Тот, Кто по Своему естеству не подлежит страданиям, по милосердию к нам подверг Себя многим страданиям. Мы веруем, что Христос не чрез постепенное восхождение к Божественному естеству соделался Богом, но, будучи Бог, по Своему милосердию соделался Человеком. Мы не говорим: «Человек сделался Богом», но исповедуем, что Бог воплотился и вочеловечился. Рабу Свою избрал для Себя в Матерь Тот, Кто по существу Своему не имеет матери и Кто, являясь по Божественному смотрению на земле в образе человека, не имеет здесь отца. Как один и тот же есть и без отца, и без матери, по слову апостола[1705]? Если Он — только человек, то Он не мог быть без матери: и действительно, у Него есть Мать. Если Он — только Бог, то Он не без Отца: в самом деле, у Него есть Отец. Он не имеет матери как Творец Бог, не имеет отца как Человек.
Убедись в этом самым именем архангела, благовестившего Марии: ему имя — Гавриил. Что значит это имя? Оно значит: «Бог и человек». Так как Тот, о Ком он благовествовал, есть Бог и человек, то имя его предуказывало на это чудо, дабы верою принято было дело Божественного домостроительства.
Спасти людей нельзя было простому человеку, потому что всякий человек сам имел нужду в Спасителе: «Вси бо, — говорит святой Павел, — согрешиша, и лишени суть Славы Божия» (Рим. 3, 23). Так как грех подверг грешника власти диавола, а диавол подверг его смерти, то состояние наше сделалось крайне бедственным: не было никакого способа избавиться от смерти.
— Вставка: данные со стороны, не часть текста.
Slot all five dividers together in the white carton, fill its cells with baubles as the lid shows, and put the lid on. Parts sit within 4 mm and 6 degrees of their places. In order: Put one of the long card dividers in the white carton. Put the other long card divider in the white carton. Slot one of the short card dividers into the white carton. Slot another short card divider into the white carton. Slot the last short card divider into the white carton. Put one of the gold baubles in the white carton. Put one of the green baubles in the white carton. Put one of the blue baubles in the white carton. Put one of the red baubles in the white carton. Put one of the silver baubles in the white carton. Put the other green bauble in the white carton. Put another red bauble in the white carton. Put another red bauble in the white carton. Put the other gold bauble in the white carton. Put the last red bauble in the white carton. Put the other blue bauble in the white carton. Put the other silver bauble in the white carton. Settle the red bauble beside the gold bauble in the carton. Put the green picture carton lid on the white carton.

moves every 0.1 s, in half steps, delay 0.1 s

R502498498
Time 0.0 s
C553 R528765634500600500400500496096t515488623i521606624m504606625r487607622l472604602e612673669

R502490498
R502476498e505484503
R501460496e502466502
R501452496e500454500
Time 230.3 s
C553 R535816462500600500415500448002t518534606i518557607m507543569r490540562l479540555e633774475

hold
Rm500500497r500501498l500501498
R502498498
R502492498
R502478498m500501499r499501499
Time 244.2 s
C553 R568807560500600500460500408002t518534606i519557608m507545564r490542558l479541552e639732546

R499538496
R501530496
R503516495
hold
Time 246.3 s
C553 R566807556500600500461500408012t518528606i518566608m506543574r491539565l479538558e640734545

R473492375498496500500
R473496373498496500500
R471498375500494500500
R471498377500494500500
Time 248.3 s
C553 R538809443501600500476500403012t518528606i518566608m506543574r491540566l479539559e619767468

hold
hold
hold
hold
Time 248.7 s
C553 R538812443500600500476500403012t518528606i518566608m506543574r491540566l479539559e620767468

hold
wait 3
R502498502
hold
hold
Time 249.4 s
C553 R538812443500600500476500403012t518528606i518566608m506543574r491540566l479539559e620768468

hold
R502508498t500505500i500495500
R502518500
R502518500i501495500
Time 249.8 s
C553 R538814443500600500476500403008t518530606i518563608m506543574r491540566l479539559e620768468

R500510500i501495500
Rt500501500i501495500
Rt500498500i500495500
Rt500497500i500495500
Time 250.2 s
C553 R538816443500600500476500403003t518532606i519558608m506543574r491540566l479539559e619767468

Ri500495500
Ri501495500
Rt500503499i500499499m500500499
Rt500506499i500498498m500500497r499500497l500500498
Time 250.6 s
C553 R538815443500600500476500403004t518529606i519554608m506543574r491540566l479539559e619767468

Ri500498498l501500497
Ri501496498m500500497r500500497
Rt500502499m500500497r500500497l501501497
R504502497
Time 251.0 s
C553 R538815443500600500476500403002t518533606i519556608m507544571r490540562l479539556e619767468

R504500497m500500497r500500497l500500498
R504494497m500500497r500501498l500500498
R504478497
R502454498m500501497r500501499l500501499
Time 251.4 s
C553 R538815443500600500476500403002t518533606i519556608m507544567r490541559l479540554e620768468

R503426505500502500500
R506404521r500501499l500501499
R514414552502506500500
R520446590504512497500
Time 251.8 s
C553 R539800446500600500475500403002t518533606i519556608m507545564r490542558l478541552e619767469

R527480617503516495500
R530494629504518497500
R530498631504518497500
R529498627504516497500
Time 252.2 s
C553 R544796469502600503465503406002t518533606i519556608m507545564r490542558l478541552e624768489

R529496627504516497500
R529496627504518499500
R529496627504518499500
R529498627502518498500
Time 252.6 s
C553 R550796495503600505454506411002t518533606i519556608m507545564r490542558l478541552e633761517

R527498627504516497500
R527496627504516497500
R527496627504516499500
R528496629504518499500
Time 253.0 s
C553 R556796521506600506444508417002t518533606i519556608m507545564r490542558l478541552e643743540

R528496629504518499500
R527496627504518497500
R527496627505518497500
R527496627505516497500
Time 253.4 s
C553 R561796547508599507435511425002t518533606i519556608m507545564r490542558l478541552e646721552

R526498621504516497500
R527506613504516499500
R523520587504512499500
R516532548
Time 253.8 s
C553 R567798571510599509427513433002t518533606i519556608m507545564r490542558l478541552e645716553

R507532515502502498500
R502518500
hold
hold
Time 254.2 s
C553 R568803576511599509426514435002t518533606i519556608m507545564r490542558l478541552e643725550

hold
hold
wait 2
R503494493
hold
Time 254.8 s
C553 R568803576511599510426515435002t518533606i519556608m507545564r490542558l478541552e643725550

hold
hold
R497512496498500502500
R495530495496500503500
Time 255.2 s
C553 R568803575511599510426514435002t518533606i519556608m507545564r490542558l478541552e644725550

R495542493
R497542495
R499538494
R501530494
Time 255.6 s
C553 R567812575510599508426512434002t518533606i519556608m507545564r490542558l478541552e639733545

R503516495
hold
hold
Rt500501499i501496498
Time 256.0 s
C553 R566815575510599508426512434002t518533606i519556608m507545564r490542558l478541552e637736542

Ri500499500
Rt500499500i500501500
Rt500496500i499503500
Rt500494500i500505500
Были присылаемы врачи, то есть пророки, но они могли только яснее указать на немощи. Что они делали? Когда видели, что болезнь превышает искусство человеческое, они с небес призывали Врача.<…>Потому Тот, Кто по естеству есть Царь, не презрел естества человеческого, порабощенного лютой властью диавола, благосердый Бог не попустил быть ему всегда под властью диавола, Присносущий пришел и дал в уплату Свою Кровь; для искупления рода человеческого от смерти отдал Свое Тело, которое принял от Девы, освободил мир от клятвы закона, уничтожив смерть Своею смертью. «Христос ны искупил есть от клятвы законныя» (Гал. 3, 13), — восклицает святой Павел.